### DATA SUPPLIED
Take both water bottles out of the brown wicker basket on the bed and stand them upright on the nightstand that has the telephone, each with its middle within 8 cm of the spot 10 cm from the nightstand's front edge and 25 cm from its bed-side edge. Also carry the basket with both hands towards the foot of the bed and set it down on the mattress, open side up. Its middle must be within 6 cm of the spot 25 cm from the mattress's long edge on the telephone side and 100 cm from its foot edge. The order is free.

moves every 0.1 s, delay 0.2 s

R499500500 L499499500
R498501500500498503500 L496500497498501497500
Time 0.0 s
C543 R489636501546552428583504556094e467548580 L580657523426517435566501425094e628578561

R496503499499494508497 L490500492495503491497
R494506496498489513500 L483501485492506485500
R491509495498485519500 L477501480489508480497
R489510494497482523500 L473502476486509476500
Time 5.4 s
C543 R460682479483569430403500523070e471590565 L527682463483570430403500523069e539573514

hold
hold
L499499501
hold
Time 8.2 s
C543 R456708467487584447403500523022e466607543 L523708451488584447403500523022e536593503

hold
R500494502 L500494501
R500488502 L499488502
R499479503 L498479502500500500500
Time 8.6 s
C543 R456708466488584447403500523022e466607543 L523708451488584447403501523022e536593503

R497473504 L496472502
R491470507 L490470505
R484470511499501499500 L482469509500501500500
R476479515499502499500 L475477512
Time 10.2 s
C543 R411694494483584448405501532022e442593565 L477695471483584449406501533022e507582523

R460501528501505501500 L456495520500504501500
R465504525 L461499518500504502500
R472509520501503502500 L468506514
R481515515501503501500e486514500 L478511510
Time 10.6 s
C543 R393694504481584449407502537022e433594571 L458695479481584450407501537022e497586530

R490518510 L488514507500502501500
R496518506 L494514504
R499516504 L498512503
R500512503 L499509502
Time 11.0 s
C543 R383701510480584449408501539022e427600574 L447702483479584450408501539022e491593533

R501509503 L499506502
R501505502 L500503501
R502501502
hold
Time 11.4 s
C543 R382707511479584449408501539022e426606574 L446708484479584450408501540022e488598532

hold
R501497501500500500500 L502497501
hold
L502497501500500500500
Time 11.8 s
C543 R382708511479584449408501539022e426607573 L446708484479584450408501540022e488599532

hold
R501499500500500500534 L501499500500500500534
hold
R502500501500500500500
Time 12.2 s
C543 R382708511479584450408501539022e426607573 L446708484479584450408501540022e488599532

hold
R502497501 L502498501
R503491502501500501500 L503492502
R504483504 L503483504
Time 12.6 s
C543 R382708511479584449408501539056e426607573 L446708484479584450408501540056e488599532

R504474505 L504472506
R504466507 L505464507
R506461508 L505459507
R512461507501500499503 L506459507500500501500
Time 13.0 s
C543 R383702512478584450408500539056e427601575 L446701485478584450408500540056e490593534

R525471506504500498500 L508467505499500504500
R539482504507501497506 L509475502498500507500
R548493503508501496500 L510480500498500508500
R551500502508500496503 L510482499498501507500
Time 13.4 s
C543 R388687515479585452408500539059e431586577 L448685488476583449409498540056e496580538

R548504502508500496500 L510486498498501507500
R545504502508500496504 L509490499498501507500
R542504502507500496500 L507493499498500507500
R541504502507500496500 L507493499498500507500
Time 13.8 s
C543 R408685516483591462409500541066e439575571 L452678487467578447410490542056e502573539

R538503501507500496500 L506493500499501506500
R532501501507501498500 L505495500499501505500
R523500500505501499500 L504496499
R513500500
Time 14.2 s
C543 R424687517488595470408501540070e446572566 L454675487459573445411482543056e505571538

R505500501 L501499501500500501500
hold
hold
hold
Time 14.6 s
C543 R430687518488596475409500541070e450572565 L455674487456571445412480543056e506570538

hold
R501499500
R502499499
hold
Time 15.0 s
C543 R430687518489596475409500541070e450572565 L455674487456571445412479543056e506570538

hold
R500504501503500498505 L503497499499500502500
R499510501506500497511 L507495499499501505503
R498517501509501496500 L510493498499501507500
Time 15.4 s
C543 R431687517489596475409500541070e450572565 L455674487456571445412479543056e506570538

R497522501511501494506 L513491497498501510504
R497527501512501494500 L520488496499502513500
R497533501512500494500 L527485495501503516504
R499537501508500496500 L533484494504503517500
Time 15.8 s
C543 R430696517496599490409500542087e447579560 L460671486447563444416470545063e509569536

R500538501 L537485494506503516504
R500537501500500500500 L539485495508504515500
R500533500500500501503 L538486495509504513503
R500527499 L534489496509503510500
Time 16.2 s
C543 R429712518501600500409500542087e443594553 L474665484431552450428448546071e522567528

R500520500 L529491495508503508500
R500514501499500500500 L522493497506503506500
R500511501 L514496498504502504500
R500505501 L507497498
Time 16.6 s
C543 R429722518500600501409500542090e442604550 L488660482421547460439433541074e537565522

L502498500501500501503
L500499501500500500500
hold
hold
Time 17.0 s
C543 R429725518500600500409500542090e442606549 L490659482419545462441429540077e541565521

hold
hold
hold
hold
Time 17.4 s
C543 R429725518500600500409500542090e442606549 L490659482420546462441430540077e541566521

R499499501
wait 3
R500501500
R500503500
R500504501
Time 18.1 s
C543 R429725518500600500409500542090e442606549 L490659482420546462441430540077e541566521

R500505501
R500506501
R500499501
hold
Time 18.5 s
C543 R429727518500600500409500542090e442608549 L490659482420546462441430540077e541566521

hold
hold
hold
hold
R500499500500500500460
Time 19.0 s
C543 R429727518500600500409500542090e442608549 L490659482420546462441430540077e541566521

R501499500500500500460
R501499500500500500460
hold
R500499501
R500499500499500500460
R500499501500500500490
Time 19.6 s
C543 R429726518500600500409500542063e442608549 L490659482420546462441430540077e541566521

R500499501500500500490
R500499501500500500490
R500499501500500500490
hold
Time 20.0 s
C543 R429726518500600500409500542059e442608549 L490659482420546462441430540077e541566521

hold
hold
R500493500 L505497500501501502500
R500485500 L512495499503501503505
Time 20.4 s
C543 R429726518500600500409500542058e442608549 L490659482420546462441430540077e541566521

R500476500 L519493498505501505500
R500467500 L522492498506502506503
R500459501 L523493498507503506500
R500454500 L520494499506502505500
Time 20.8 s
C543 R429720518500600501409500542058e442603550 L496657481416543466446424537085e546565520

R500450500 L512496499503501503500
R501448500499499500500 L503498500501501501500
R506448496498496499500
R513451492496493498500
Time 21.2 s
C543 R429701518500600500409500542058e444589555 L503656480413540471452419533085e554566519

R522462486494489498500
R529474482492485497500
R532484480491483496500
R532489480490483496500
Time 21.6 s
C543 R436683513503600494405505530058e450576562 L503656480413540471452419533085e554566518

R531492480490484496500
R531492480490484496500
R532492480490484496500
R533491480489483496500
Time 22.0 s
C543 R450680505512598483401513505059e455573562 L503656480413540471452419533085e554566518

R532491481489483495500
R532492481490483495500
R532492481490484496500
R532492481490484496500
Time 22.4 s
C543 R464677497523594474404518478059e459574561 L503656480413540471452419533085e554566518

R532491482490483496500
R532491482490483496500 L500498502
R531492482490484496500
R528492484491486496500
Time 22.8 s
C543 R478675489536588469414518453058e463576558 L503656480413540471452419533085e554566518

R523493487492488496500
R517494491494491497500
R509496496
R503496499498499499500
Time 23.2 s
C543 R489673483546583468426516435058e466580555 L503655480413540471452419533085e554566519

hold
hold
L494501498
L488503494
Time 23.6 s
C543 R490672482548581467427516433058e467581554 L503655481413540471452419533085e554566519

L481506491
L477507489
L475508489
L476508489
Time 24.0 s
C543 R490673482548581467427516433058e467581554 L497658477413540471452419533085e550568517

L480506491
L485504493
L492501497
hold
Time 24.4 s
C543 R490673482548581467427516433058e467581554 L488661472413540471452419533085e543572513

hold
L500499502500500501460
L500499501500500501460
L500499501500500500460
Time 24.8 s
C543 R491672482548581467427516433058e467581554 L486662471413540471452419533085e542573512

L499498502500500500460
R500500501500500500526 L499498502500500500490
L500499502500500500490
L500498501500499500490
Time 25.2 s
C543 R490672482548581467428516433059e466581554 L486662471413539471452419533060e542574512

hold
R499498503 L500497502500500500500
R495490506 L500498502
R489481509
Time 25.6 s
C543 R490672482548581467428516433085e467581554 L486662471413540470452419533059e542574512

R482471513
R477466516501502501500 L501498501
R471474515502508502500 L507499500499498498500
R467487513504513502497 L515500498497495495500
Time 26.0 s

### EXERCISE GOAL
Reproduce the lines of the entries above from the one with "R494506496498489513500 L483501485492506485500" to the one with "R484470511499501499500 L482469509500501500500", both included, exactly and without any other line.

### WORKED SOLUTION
R494506496498489513500 L483501485492506485500
R491509495498485519500 L477501480489508480497
R489510494497482523500 L473502476486509476500
Time 5.4 s
C543 R460682479483569430403500523070e471590565 L527682463483570430403500523069e539573514

hold
hold
L499499501
hold
Time 8.2 s
C543 R456708467487584447403500523022e466607543 L523708451488584447403500523022e536593503

hold
R500494502 L500494501
R500488502 L499488502
R499479503 L498479502500500500500
Time 8.6 s
C543 R456708466488584447403500523022e466607543 L523708451488584447403501523022e536593503

R497473504 L496472502
R491470507 L490470505
R484470511499501499500 L482469509500501500500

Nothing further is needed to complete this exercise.